The ScalarFunction API provides the following methods for extension by subclasses:

virtual void setup(ServerInterface &srvInterface,
        const SizedColumnTypes &argTypes);

virtual void processBlock(ServerInterface &srvInterface,
        BlockReader &arg_reader, BlockWriter &res_writer)=0;

virtual void getOutputRange (ServerInterface &srvInterface,
        ValueRangeReader &inRange, ValueRangeWriter &outRange)

virtual void cancel(ServerInterface &srvInterface);

virtual void destroy(ServerInterface &srvInterface, const SizedColumnTypes &argTypes);

The ScalarFunction API provides the following methods for extension by subclasses:

public void setup(ServerInterface srvInterface, SizedColumnTypes argTypes);

public abstract void processBlock(ServerInterface srvInterface, BlockReader arg_reader,
        BlockWriter res_writer) throws UdfException, DestroyInvocation;

protected void cancel(ServerInterface srvInterface);

public void destroy(ServerInterface srvInterface, SizedColumnTypes argTypes);

The ScalarFunction API provides the following methods for extension by subclasses:


def setup(self, server_interface, col_types)

def processBlock(self, server_interface, block_reader, block_writer)

def destroy(self, server_interface, col_types)

Implement the Main function API to define a scalar function:

FunctionName <- function(input.data.frame, parameters.data.frame) {
  # Computations

  # The function must return a data frame.
  return(output.data.frame)
}

5.8.2 - ScalarFunctionFactory class

The ScalarFunctionFactory class tells Vertica metadata about your UDSF: its number of parameters and their data types, as well as the data type of its return value.

The ScalarFunctionFactory class tells Vertica metadata about your UDSF: its number of parameters and their data types, as well as the data type of its return value. It also instantiates a subclass of ScalarFunction.

Methods

You must implement the following methods in your ScalarFunctionFactory subclass:

  • createScalarFunction() instantiates a ScalarFunction subclass. If writing in C++, you can call the vt_createFuncObj macro with the name of the ScalarFunction subclass. This macro takes care of allocating and instantiating the class for you.

  • getPrototype() tells Vertica about the parameters and return type(s) for your UDSF. In addition to a ServerInterface object, this method gets two ColumnTypes objects. All you need to do in this function is to call class functions on these two objects to build the list of parameters and the return value type(s). If you return more than one value, the results are packaged into a ROW type.

After defining your factory class, you need to call the RegisterFactory macro. This macro instantiates a member of your factory class, so Vertica can interact with it and extract the metadata it contains about your UDSF.

Declaring return values

If your function returns a sized column (a return data type whose length can vary, such as a VARCHAR), a value that requires precision, or more than one value, you must implement getReturnType(). This method is called by Vertica to find the length or precision of the data being returned in each row of the results. The return value of this method depends on the data type your processBlock() method returns:

  • CHAR, (LONG) VARCHAR, BINARY, and (LONG) VARBINARY return the maximum length.
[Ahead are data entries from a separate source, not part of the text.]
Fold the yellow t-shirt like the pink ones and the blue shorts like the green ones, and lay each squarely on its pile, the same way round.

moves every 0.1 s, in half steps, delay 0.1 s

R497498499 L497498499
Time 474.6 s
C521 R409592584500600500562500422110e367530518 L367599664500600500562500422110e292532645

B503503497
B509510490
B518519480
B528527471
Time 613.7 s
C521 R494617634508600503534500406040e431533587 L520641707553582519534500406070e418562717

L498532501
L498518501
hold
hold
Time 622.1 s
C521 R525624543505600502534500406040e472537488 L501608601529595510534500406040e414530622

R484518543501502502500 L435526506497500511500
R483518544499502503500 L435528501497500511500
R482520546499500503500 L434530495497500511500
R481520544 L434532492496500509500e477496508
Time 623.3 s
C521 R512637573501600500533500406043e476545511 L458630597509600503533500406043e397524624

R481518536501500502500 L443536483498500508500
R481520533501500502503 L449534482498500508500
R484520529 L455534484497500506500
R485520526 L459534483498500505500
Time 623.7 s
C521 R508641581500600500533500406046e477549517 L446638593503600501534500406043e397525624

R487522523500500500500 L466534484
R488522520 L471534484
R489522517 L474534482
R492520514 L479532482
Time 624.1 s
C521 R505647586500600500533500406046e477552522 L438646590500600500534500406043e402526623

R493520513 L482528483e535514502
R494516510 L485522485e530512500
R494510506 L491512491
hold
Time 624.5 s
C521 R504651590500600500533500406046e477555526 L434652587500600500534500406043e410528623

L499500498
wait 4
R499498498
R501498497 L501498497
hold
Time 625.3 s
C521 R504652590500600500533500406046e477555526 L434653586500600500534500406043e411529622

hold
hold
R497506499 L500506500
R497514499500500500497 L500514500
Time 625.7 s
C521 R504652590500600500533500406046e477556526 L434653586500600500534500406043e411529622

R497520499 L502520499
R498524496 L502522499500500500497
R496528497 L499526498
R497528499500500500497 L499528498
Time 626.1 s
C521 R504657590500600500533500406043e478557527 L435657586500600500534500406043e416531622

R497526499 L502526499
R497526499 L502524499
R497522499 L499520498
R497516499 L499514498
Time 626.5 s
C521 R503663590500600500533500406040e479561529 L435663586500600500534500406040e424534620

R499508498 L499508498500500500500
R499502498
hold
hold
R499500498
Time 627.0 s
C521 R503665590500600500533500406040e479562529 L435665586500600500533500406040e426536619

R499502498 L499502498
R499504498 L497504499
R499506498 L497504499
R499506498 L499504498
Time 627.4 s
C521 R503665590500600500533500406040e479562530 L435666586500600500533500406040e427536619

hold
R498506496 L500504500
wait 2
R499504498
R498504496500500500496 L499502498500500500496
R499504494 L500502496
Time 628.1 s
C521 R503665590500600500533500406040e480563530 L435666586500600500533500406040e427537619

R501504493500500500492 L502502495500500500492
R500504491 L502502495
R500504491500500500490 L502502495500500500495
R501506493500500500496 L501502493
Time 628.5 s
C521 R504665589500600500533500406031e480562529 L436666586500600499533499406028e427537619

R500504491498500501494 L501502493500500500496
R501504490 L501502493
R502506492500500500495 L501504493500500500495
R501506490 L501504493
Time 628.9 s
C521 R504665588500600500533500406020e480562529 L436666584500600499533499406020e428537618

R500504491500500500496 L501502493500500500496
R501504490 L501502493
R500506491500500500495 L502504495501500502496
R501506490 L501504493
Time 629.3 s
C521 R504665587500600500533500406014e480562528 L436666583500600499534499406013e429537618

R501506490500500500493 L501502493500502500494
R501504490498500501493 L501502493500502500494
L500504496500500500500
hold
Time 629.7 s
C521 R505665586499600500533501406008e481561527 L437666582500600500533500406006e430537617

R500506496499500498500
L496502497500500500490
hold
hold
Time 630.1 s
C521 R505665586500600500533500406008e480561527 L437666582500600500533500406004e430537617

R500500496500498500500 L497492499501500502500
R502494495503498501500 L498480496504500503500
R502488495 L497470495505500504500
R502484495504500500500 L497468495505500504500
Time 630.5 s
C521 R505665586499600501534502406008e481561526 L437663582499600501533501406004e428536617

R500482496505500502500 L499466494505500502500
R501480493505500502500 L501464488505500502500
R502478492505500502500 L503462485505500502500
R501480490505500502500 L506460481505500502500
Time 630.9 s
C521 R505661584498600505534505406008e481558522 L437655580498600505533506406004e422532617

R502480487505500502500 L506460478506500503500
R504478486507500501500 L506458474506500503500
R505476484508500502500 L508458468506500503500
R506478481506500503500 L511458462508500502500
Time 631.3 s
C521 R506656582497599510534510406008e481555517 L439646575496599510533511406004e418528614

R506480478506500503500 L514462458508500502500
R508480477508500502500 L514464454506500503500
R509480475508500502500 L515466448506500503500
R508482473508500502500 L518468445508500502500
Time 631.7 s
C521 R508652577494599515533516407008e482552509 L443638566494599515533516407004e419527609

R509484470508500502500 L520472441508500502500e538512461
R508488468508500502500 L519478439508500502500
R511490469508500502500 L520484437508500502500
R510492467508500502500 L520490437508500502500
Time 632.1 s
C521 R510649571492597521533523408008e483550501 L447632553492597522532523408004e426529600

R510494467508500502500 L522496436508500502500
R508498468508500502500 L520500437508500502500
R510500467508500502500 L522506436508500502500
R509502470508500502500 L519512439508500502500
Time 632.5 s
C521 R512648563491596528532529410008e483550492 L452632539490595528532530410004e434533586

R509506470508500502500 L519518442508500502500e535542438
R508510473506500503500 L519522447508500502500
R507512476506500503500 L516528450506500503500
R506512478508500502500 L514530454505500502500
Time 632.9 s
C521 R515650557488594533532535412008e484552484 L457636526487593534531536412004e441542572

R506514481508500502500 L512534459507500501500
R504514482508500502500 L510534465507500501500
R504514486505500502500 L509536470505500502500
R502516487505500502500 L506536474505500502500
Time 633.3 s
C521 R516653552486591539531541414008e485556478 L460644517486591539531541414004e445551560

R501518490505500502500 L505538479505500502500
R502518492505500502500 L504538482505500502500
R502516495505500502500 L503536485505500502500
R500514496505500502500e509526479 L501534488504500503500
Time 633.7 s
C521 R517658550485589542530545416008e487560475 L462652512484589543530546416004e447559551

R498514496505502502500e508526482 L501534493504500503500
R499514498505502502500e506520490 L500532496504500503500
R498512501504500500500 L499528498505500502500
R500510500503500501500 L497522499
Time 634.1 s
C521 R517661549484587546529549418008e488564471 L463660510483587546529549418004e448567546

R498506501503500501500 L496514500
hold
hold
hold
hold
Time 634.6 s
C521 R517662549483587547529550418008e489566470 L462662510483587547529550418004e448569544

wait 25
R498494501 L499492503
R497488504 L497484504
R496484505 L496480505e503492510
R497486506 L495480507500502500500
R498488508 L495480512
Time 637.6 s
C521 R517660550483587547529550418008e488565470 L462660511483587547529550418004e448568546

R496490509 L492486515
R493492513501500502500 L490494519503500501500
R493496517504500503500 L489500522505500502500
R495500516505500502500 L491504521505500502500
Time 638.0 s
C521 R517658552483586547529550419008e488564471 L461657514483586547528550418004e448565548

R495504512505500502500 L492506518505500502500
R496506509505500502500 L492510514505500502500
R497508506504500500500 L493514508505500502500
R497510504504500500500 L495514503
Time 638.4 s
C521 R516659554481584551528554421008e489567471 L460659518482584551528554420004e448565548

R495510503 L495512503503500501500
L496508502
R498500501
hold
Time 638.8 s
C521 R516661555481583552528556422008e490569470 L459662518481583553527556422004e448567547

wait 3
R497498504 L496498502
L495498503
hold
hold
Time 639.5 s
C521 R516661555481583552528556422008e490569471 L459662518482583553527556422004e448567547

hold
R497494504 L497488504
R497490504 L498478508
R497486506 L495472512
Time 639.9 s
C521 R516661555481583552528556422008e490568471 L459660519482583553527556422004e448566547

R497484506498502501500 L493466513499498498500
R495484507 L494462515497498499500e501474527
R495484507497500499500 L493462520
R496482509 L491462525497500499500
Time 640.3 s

  • NUMERIC types specify the precision and scale.

  • TIME and TIMESTAMP values (with or without timezone) specify precision.

  • INTERVAL YEAR TO MONTH specifies range.

  • INTERVAL DAY TO SECOND specifies precision and range.

  • ARRAY types specify the maximum number of elements.

If your UDSF does not return one of these data types and returns a single value, it does not need a getReturnType() method.

The input to the getReturnType() method is a SizedColumnTypes object that contains the input argument types along with their lengths. This object will be passed to an instance of your processBlock() function. Your implementation of getReturnType() must extract the data types and lengths from this input and determine the length or precision of the output rows. It then saves this information in another instance of the SizedColumnTypes class.

API

The ScalarFunctionFactory API provides the following methods for extension by subclasses:

virtual ScalarFunction * createScalarFunction(ServerInterface &srvInterface)=0;

virtual void getPrototype(ServerInterface &srvInterface,
        ColumnTypes &argTypes, ColumnTypes &returnType)=0;

virtual void getReturnType(ServerInterface &srvInterface,
        const SizedColumnTypes &argTypes, SizedColumnTypes &returnType);

virtual void getParameterType(ServerInterface &srvInterface,
        SizedColumnTypes &parameterTypes);

The ScalarFunctionFactory API provides the following methods for extension by subclasses:

public abstract ScalarFunction createScalarFunction(ServerInterface srvInterface);

public abstract void getPrototype(ServerInterface srvInterface, ColumnTypes argTypes, ColumnTypes returnType);

public void getReturnType(ServerInterface srvInterface, SizedColumnTypes argTypes,
        SizedColumnTypes returnType) throws UdfException;

public void getParameterType(ServerInterface srvInterface, SizedColumnTypes parameterTypes);

The ScalarFunctionFactory API provides the following methods for extension by subclasses:

def createScalarFunction(self, srv)

def getPrototype(self, srv_interface, arg_types, return_type)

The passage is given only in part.